Other facilities included an astroturf pitch, PE block with an indoor gym, and a ball court for the children.

== School houses ==
The school had a house system named after four English cathedrals.

| House | Colours |
|---|---|
| Ely |  |
| Wells |  |
| York |  |
| Lincoln |  |

Competition between the houses included a sports day, swimming gala and merit marks, and football, hockey, cricket, rugby, tag rugby and athletics (long jump, high jump, javelin, shot put and track events). The school garden was rebuilt as a memorial to a former year 8 student, Hayley Spokes.

== Ofsted report ==
A section 5 Ofsted inspection was carried out and the report published on 16 March 2011. In the report the school was deemed "inadequate" by education watchdog Ofsted. The report stated "Significant improvement is required in relation to the progress of pupils with special educational needs and/or disabilities, and the use of assessment to provide individual pupils with appropriate guidance, challenge and support."

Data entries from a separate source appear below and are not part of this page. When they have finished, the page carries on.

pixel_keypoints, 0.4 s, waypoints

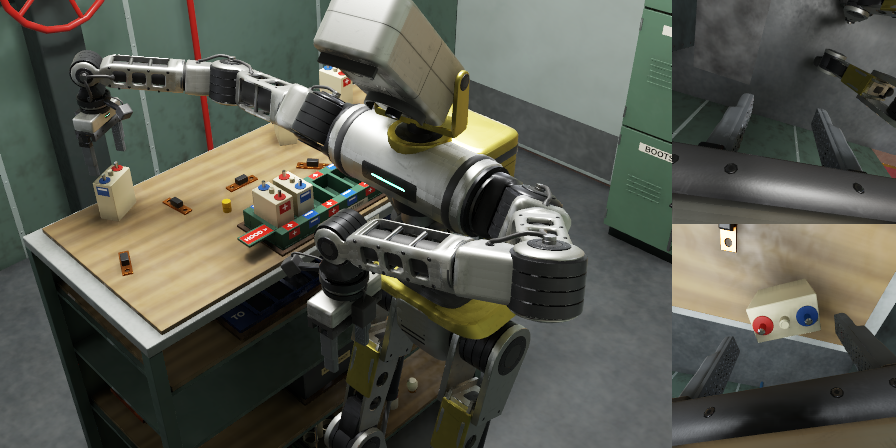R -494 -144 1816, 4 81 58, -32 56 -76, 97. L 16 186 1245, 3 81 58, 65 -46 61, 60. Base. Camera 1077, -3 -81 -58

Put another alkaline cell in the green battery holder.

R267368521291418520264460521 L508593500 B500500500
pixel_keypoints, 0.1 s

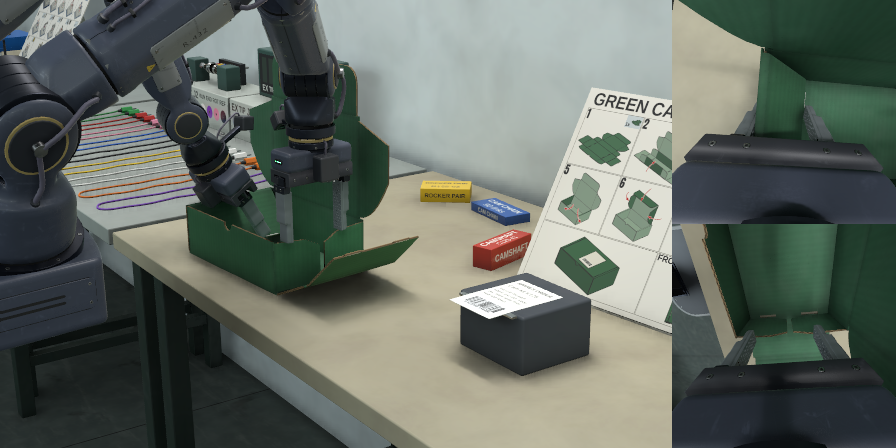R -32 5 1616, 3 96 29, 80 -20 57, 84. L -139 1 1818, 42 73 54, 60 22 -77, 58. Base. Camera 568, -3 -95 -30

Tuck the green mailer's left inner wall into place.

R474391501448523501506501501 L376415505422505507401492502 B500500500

The Ofsted inspection of March 2012 found the school to be "satisfactory and improving, with good features".

== Closure ==
It was announced in 2014 that three local schools were to close. Ashton Middle School being one of the three. In that time school pupil numbers diminished to less than a class full during its final days. Ashton Middle School officially closed its doors and ceased to be a school on 31 August 2016. The site is now called "Ashton Grove".

== Future of Ashton ==
The site of Ashton Middle School is now a new development of 113 homes and apartments. A large proportion of the site was demolished, including C Block, B Block, Boiler house and swimming pool changing areas (Later were the Site Agents office and ICT Office).